Within the history of the stock market, different studies have been carried out with the purpose of understanding the behavior of the assets, going from deterministic to probabilistic approaches. However, it was not until the Efficient Market Hypothesis (EMH) proposed by Fama (1970)—which has endured for decades as a pillar of classic or rational finances—that a conceptual base was established, which provided evidence on the inability to take advantage in a market that provides the same opportunities to all of its agents. However, there is evidence that indicates that this hypothesis does not manage to explain the real behavior of the stock market.

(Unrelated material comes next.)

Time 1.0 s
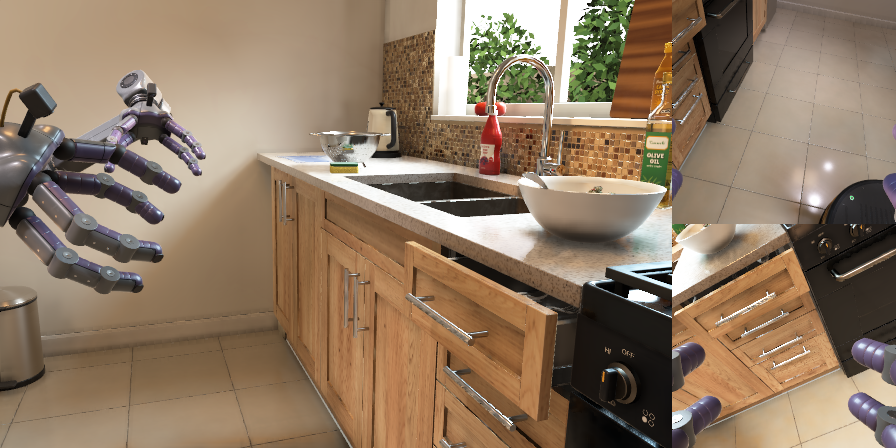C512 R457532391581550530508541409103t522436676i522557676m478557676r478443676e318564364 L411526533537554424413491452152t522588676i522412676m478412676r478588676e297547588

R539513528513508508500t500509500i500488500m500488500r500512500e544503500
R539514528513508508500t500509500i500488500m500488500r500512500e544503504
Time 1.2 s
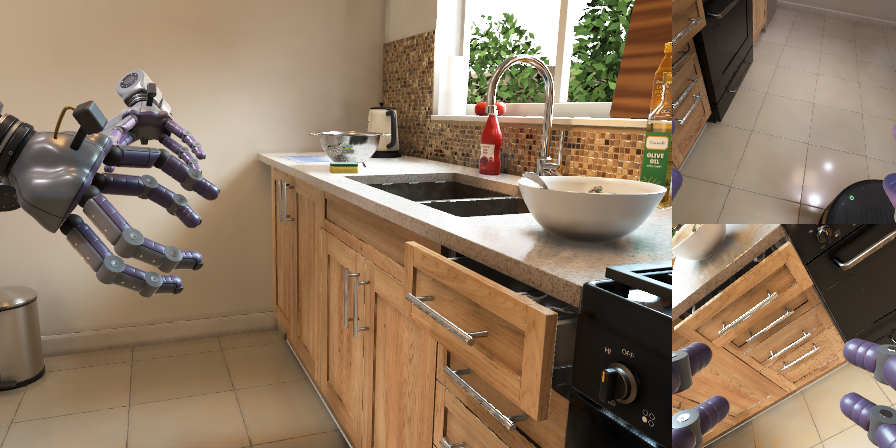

With the objective of understanding the behavior of the stock market, Mandelbrot (1972) structures the Fractal Market Hypothesis (HMF), which contrasts with the EMH, as it proposes a memory or tendency level to replicate a behavior in the series of prices. This hypothesis was studied by Peter (1994) through a rescaled range analysis to explain the volatility of the real market and the efficiency of the same. On the other hand, a new financial study theory focused on the behavior of the investor and not on the information of the market is proposed by Shiller (2003) in the Theory of Behavioral Finance (TBF), which contrasts with the EMH.
Due to the different hypotheses used to explain the behavior of the series of prices, and in order to analyze the statistical behavior of the same, algorithms emerge in the so-called computational finances (Lebaron, 2006). These programs not only study historical behavior, but also generate new series that emulate a real behavior. Using this methodology, Fan, Ying, Wang, and Wei (2009) propose a Cellular Automaton Model (CAM) to study the flow of information and the manner in which the agents interact from the perspective of a behavioral market with fractal behavior.

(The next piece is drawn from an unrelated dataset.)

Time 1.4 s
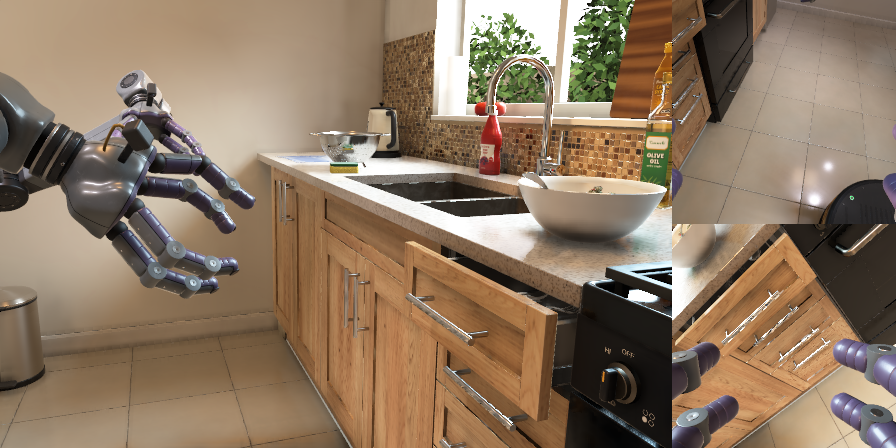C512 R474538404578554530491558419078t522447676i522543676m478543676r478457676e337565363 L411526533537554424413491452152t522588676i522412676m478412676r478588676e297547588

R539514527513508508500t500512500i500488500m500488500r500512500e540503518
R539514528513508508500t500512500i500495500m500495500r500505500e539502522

The objective of this investigation is to evaluate the influence of investor behavior on an artificial stock market focused on the flow of information and the capability to imitate, anti-imitate or to be indifferent to the environment; said behavior is reflected on the theoretical efficiency of the market. For this, we depart from the CAM and generate scenarios or variables in which behavioral agents interact, changing the dynamic of supply and demand. Subsequently a CAM with rational agents is modeled by adapting Alexander's filters, as well as a mixed CAM in which the agents are affected by the information in the market and the buying, retention or sale position of their neighbors.
This article is structured in the following manner: Second section—general review of the complexity of the market, followed by an analysis of publications related to complex systems and the Cellular Automaton Model. Third section—explanation of the technique applied to measure the memory in the series of data and the general points used to build the variables of the model. Fourth section—description of the considerations for each simulation. Fifth section—discussion of the results obtained. Finally, Conclusions and Appendixes sections.
Review of the literatureReview of the complexity of the marketAt the end of the 1960s, Fama (1965, 1970) structured the efficient market hypothesis, studying the random behavior of the price in different assets through the probabilistic tendency of its profitability, thus defining five characteristics that were jointly present in the markets: magnitude, depth, transparency, freedom, and flexibility. This hypothesis was contrasted by Mandelbrot (1972), who discourses on this, and who discovered that a historic financer retains a short-term memory, which possesses fractal characteristics and, therefore, must be studied through non-linear methodologies. Peter (1994) wrote a book in which he analyzed the behavior of the series of prices, applying a regression method through the estimation of the Hurst exponent, to evidence the fractal characteristics of said series and to find whether these were random, persistent or anti-persistent.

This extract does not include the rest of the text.